Finishing David Taylor’s “Night Work,” I immediately regretted not having read its predecessor first. Titled “Night Life,” it came out last year and introduced Detective Michael Cassidy, a hard-boiled New York cop.

Wading into a whodunit series – in this case, it’s actually a who’ll-do-it – midway means missing out on the pleasures of prior suspense. Secrets that would have been fun to puzzle out in the first book become just so much backstory in the second.

Still, “Night Work” is the best piece of crime fiction I’ve read in years, so good that I will start again with “Night Life.”

This is a genre laden with booby traps, not just for the detective, but for the writer as well. Entering a world dominated by Dashiel Hammett and Raymond Chandler is not easy without producing either a slavish imitation or a send-up pastiche.

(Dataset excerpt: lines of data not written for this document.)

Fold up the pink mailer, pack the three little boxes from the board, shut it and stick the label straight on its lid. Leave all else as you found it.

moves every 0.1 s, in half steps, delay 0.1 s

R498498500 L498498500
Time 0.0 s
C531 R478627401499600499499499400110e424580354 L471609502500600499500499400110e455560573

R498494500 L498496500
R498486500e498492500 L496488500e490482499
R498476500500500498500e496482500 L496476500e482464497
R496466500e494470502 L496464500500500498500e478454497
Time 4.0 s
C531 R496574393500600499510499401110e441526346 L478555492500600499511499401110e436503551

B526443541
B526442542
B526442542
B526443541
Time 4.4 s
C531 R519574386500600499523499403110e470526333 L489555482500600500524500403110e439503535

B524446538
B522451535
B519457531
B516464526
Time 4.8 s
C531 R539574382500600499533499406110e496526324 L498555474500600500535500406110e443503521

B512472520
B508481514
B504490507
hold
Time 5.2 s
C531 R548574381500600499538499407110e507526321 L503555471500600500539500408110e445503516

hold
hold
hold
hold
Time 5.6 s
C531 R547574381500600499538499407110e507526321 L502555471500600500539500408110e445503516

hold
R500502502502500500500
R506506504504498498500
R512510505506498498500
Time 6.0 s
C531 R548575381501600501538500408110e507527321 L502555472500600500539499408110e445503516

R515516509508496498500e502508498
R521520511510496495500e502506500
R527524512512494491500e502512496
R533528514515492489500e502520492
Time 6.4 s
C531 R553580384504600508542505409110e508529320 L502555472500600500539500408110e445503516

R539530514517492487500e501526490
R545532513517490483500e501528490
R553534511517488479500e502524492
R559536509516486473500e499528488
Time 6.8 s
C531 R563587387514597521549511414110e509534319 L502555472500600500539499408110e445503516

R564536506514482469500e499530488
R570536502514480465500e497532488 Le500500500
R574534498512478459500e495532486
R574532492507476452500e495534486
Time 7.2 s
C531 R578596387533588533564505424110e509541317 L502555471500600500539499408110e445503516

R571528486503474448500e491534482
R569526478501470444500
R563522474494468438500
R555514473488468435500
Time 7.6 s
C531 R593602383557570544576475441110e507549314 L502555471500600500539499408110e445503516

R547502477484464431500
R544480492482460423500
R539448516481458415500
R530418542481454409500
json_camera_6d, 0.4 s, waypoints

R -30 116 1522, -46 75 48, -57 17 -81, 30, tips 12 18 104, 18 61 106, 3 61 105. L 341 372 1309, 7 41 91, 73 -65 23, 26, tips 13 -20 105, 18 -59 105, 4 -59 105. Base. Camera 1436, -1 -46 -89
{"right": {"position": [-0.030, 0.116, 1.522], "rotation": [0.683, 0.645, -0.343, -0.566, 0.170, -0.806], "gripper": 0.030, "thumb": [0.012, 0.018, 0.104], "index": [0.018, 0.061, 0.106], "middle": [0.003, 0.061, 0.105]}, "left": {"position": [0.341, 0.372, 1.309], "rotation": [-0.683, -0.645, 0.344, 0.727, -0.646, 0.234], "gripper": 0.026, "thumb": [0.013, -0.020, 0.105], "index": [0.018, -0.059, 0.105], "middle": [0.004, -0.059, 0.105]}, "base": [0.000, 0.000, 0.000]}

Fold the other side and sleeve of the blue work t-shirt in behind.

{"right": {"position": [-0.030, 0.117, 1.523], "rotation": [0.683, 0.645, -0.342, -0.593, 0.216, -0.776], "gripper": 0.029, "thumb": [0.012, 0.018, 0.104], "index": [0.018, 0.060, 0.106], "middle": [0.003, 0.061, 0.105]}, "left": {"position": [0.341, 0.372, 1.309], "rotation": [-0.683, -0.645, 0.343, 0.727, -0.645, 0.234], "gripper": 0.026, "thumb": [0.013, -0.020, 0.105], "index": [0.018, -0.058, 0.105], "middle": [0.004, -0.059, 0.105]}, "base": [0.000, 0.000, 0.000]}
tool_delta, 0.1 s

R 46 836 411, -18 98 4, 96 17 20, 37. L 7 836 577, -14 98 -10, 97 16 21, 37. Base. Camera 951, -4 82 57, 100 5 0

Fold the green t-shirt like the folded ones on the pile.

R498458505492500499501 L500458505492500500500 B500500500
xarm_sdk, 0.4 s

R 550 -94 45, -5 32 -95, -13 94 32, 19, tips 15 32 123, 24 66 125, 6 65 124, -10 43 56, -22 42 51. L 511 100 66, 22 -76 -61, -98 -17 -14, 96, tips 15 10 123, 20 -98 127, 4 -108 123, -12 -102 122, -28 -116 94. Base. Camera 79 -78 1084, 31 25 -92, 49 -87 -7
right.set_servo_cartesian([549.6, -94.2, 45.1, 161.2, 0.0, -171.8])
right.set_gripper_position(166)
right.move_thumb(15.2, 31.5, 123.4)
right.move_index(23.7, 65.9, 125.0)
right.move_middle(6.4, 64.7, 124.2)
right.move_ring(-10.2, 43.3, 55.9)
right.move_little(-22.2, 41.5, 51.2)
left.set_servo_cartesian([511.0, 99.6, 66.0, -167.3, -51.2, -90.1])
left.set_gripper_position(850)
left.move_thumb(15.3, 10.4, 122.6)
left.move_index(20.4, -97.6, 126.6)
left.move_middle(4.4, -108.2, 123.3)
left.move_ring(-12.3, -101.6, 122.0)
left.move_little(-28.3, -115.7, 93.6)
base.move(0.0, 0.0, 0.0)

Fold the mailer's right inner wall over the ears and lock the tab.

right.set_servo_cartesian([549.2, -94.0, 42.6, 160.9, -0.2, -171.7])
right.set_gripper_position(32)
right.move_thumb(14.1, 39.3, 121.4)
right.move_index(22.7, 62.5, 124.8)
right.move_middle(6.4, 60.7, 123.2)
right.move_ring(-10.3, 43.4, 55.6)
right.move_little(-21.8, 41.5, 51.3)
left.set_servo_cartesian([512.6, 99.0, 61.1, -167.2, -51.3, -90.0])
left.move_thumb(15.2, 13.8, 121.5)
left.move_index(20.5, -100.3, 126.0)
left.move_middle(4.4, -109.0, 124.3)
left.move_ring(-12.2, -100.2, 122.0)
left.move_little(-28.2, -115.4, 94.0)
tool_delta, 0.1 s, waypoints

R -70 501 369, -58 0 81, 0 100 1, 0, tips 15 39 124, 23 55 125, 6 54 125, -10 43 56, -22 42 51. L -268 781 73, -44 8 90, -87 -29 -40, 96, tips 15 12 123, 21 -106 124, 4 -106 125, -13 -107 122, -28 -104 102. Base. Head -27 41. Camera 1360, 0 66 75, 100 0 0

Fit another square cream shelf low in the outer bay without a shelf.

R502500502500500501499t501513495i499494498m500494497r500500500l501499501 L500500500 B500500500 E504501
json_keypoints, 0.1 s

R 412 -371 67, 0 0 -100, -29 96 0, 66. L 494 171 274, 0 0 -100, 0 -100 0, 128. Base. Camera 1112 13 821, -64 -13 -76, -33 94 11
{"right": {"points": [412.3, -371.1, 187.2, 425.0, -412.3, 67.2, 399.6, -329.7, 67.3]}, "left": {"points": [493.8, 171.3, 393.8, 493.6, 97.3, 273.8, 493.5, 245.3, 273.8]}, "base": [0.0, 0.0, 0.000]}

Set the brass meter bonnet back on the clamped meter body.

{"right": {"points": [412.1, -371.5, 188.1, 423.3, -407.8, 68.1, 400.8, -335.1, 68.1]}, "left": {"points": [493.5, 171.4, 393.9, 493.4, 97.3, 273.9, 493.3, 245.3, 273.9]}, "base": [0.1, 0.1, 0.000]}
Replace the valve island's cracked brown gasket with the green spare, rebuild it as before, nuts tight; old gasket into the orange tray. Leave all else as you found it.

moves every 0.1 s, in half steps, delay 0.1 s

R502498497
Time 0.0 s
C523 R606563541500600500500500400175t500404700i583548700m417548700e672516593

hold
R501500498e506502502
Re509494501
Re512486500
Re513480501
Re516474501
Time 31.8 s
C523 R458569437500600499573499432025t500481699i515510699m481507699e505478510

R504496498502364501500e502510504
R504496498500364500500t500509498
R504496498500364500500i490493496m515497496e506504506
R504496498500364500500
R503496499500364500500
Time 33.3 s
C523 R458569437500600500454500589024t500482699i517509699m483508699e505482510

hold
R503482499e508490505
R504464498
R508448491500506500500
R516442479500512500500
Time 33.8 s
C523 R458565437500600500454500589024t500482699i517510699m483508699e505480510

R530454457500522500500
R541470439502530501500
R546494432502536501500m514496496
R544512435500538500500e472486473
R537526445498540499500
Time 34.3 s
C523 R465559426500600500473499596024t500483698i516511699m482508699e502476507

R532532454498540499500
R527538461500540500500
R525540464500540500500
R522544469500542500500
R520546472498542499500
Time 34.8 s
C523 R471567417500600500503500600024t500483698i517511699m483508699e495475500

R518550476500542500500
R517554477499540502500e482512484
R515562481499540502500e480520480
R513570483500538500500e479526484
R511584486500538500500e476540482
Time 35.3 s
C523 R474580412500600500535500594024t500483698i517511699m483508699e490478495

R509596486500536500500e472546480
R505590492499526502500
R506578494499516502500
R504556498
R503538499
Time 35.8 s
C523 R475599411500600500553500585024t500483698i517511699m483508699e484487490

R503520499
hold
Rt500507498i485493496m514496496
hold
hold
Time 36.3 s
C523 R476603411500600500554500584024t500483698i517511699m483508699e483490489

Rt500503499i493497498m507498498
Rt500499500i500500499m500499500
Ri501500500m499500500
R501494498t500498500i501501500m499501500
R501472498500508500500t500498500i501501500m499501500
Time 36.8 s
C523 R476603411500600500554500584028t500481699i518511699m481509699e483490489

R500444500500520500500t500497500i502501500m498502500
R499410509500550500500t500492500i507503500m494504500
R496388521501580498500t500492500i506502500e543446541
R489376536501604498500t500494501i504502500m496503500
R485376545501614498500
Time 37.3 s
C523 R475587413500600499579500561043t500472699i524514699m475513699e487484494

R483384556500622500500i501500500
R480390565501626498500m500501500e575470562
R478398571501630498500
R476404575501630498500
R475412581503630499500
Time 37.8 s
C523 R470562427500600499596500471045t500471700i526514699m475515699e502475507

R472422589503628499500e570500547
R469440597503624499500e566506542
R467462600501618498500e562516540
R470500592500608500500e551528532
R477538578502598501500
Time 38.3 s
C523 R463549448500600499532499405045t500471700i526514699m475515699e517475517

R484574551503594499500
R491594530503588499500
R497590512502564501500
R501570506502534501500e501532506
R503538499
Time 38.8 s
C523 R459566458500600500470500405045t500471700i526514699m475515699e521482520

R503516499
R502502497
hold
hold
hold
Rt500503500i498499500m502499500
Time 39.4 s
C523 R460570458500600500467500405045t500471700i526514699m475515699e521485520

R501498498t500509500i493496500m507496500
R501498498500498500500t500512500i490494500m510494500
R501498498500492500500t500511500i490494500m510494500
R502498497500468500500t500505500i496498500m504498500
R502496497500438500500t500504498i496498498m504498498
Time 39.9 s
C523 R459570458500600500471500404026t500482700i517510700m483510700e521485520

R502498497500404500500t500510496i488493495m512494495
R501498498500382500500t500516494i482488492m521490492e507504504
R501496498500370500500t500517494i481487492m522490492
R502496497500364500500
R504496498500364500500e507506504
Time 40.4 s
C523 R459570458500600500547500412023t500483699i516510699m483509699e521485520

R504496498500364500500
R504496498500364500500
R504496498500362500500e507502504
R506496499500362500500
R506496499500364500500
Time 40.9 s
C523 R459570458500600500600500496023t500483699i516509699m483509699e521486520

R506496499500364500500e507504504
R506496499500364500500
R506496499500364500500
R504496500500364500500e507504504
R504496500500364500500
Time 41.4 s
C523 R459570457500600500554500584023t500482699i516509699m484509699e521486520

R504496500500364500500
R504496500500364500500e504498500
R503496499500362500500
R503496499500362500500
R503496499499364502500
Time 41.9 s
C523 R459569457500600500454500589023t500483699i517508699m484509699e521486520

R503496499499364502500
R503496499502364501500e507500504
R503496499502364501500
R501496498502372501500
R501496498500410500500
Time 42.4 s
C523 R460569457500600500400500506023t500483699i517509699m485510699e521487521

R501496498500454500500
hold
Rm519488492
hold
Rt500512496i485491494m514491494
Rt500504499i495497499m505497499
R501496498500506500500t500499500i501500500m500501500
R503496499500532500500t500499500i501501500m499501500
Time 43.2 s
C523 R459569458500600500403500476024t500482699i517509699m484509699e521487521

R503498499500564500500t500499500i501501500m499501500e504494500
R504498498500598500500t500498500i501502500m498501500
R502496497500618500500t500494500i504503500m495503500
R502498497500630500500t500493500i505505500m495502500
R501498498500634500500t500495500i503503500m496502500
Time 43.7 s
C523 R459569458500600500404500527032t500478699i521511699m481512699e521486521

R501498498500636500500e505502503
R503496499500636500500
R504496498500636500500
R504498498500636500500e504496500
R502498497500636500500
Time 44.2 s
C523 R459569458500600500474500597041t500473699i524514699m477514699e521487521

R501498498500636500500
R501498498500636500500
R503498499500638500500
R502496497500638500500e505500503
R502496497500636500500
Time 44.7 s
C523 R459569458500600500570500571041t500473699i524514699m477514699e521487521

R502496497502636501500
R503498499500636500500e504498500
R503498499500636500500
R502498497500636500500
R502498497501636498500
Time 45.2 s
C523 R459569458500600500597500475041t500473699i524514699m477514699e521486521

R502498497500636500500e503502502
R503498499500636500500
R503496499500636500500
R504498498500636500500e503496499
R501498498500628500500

“Night Work” gets it exactly right. Taylor, who grew up in New York, worked in the TV and film industry and now splits his time between Boston and midcoast Maine, lets the reader revel in the uncertain mood of 1950s New York, with its fedoras and flashy ties, while taking us deep into the frenetic criminality of pre-revolutionary Cuba. It’s all recognizably noir, but fresh and stylishly written.

It helps that nothing here is quite as it seems, beginning with our hero. Like Chandler’s Philip Marlowe and Hammett’s Sam Spade, Michael Cassidy is a tough loner with few illusions, but he has dreams that sometimes foretell the future. He is not Irish (as one might expect a New York cop called Cassidy to be). His father, Tom Cassidy, changed his name from Kasnavietski when he arrived in America as a fugitive from the czar’s army.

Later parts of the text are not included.